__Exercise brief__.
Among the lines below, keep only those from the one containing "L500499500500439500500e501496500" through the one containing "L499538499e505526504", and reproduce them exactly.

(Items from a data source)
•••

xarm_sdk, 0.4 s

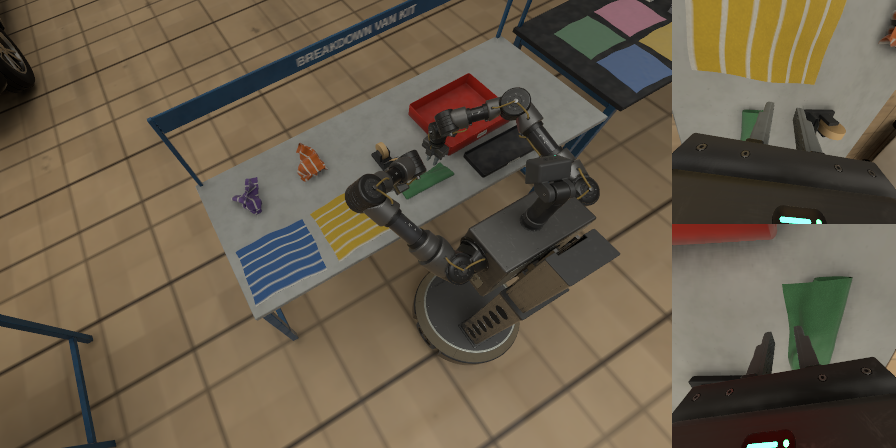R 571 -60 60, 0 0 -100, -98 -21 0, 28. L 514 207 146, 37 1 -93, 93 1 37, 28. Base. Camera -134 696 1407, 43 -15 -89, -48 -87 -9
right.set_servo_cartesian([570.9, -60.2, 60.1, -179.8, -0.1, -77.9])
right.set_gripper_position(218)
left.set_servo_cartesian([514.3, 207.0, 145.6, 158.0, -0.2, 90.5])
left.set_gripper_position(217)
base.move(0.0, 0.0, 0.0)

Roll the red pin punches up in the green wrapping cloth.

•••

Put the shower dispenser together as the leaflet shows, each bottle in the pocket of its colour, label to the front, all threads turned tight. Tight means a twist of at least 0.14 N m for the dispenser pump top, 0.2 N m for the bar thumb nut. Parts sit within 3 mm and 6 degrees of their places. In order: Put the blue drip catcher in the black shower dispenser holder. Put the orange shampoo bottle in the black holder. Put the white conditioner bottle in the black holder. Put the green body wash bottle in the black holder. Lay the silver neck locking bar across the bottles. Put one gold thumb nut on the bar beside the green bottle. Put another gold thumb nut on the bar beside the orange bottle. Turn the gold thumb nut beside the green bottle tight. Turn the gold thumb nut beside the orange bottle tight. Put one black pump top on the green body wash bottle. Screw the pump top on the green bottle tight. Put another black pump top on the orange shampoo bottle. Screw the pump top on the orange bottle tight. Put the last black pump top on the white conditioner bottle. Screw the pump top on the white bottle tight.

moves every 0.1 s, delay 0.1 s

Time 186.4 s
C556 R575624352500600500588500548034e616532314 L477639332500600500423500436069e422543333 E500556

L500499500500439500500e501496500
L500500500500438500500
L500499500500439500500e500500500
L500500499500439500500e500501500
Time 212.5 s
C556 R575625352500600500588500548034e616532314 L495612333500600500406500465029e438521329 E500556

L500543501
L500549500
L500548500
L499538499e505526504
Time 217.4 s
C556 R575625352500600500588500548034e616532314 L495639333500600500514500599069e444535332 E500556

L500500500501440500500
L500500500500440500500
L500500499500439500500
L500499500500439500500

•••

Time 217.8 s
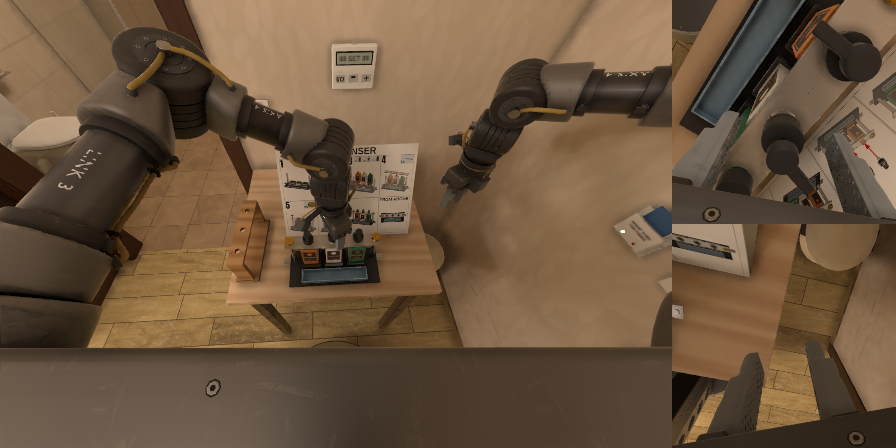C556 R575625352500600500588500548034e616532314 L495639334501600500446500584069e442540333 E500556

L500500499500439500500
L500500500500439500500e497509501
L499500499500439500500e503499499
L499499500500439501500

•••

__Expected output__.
L500499500500439500500e501496500
L500500500500438500500
L500499500500439500500e500500500
L500500499500439500500e500501500
Time 212.5 s
C556 R575625352500600500588500548034e616532314 L495612333500600500406500465029e438521329 E500556

L500543501
L500549500
L500548500
L499538499e505526504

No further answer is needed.